On the other hand, the procedure for formulating a general model of power losses in the laminated sheets is presented in [74]. The mentioned model, based on a small amount of data, was proposed for frequencies up to 2 kHz. This model is a modified version of Bertotti’s model. It takes into account hysteresis losses, residual losses, and eddy current losses dependent on frequency and the amplitude of magnetic flux density. The modification required consideration of the aforementioned factors and their application by the coefficients modifying Bertotti’s model of the form [74]:

$${\mathrm{w}}_{\mathrm{F}\mathrm{e}}={\mathrm{B}}_{\mathrm{m}}^2·\mathrm{f}·\left[{\mathrm{k}}_{\mathrm{h}}\left(\mathrm{f},{\mathrm{B}}_{\mathrm{m}}\right)+\mathrm{f}·{\mathrm{k}}_{\mathrm{e}}\left(\mathrm{f},{\mathrm{B}}_{\mathrm{m}}\right)\right]$$

(10)

where k_h and k_e are the material coefficients dependent on f and B_m. The dependences k_h(B_m) and k_e(f), k_e(B_m) were shown in the paper [37], but the authors of the cited paper did not present any description of the dependences k_h(f,B_m) and k_e(f,B_m).

In the paper [61], the description of power losses in ferromagnetic materials was given by the formula:

$${\mathrm{P}}_{\mathrm{v}}={\mathrm{P}}_{\mathrm{v}0}·{\mathrm{f}}^{\mathsf{\alpha }}{\mathrm{B}}_{\mathrm{m}}^{\mathsf{\beta }}·{(2·\mathsf{\pi })}^{\mathsf{\alpha }}·\left(1+\mathrm{D}·{\left({\mathrm{T}}_{\mathrm{C}}-{\mathrm{T}}_{\mathrm{m}}\right)}^2\right)·\left(0.6336-0.1892·\ln \left(\mathsf{\alpha }\right)\right)$$

(11)

where D is the temperature coefficient of losses in the ferromagnetic material, T_m—temperature, at which material losses have the lowest value, and P_v0—the material parameter.

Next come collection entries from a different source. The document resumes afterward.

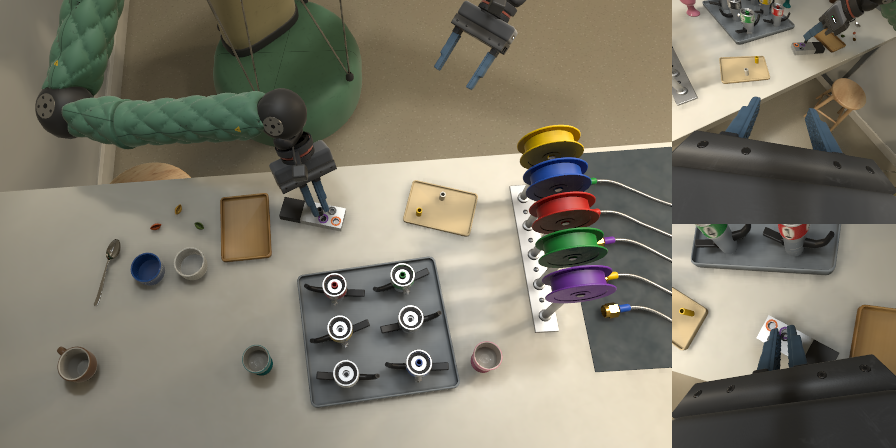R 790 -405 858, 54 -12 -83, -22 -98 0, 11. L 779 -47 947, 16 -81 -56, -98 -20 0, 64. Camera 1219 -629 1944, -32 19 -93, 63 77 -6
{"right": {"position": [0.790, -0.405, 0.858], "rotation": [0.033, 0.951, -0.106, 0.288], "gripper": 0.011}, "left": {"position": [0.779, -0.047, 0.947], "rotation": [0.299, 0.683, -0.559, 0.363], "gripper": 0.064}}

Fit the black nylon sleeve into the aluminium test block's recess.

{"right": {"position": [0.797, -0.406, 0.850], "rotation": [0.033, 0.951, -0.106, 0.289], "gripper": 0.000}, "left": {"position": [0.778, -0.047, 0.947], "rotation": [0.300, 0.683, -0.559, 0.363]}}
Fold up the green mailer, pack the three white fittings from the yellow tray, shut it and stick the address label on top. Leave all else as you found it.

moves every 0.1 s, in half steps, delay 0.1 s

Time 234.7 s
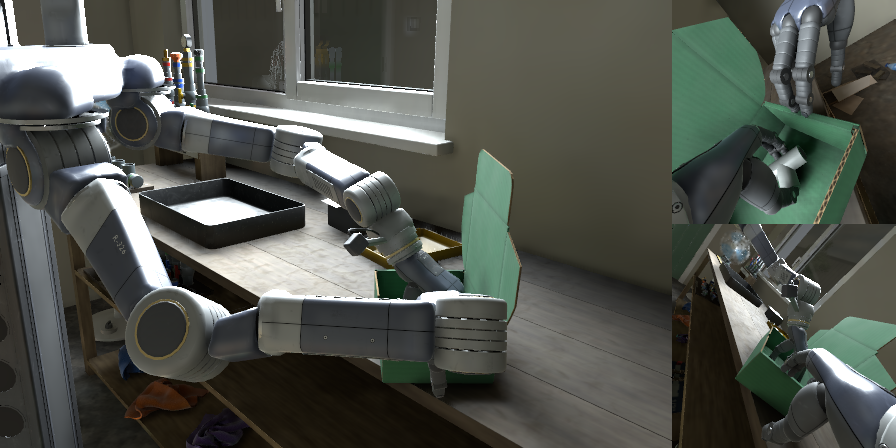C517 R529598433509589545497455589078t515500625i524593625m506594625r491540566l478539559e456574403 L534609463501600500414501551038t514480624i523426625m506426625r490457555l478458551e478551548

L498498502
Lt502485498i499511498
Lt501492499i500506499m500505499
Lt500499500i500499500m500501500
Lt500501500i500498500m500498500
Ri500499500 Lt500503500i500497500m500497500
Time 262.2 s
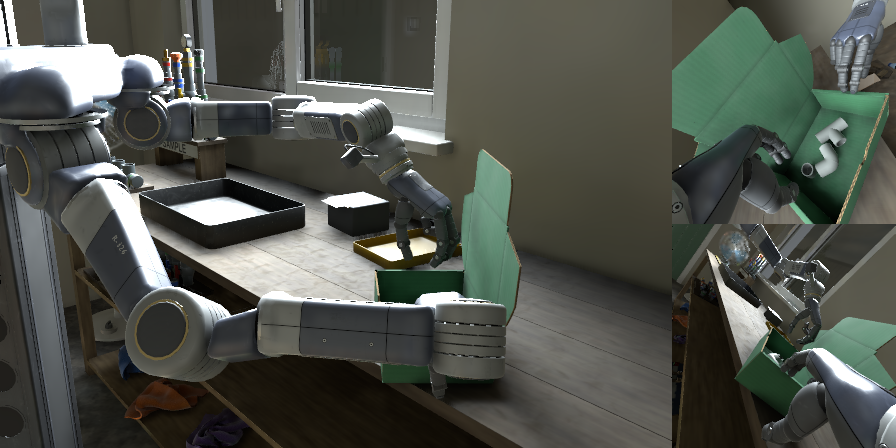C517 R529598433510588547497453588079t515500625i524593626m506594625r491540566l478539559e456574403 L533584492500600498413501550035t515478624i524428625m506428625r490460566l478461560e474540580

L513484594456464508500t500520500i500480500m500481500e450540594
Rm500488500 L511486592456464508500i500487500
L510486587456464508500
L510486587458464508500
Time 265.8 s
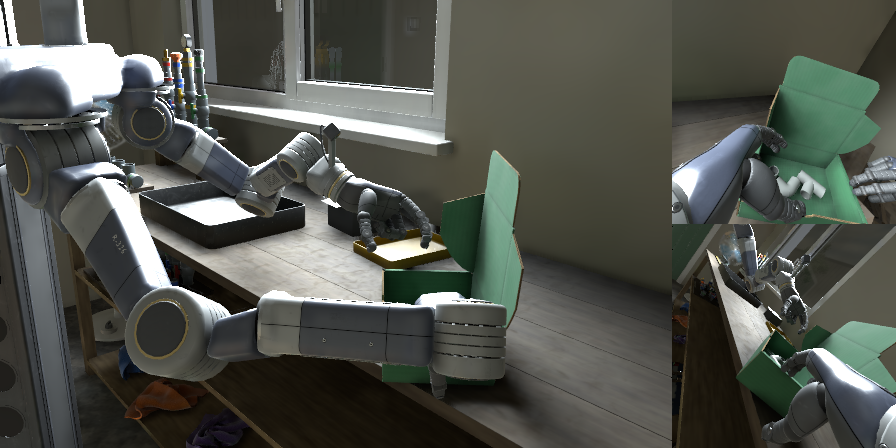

The important problem of modeling power losses in ferromagnetic materials using Equation (11) is omitting the influence of temperature and frequency on the material parameters (P_v0, α, β). In order to include the influence of temperature, frequency, and amplitude of magnetic flux density on the properties of ferromagnetic materials, the empirical equation describing power losses in the ferromagnetic material was formulated in the paper [15]. It is expressed by the formula [15]:

$${\mathrm{P}}_{\mathrm{v}}{}_0=\mathrm{a}·\exp \left(-\frac{\mathrm{f}+{\mathrm{f}}_0}{\mathrm{d}·\left(1+{\mathrm{d}}_1\left({\mathrm{T}}_{\mathrm{C}}-{\mathrm{T}}_0\right)\right)}\right)+{\mathrm{a}}_1·\left(\mathrm{b}·\left({\mathrm{T}}_{\mathrm{C}}-{\mathrm{T}}_{\mathrm{M}}\right)\right)+\mathrm{c}·\exp \left(\frac{\mathrm{f}-{\mathrm{f}}_2}{{\mathrm{f}}_1}\right)$$

(12)

where a, b, c, d, f₀, f₁, and f₂ are the parameters of the ferromagnetic material.

For ferrite materials, the parameter β occurring in Equation (11) depends on temperature and is expressed by the formula [15]:

$$\mathsf{\beta }=\max \left(2·\left(1-\exp \left(-({\mathrm{T}}_{\mathrm{C}}{-273\mathrm{K})/\mathsf{\alpha }}_{\mathrm{T}}\right)\right)+1.5;1.5\right)$$

(13)

α_T is the model parameter. The function max(x₁,x₂) has a higher value for arguments x₁ and x₂. From Equation (13), it is visible that the parameter β has a value in the range from 1.5 to 3.5.

5. Non-Linear Electrothermal Models

In [75], an electrothermal transformer model for SPICE was proposed. This model uses the method of modeling the magnetization curve proposed by Jiles and Atherton, additionally taking into account the influence of temperature on the course of the hysteresis loop. In this model, eddy currents and energy losses in the core and in the winding were also taken into account. Self-heating was considered using a compact thermal model in the form of the Cauer network, with mutual thermal couplings between the core and the windings omitted. The results of the analyses of a transformer with a ferrite core operating at a frequency of 80 Hz presented in the cited paper showed the correctness of modeling the core magnetization curve in a wide temperature range and small discrepancies between the calculated and measured voltage waveforms on the secondary winding of the transformer.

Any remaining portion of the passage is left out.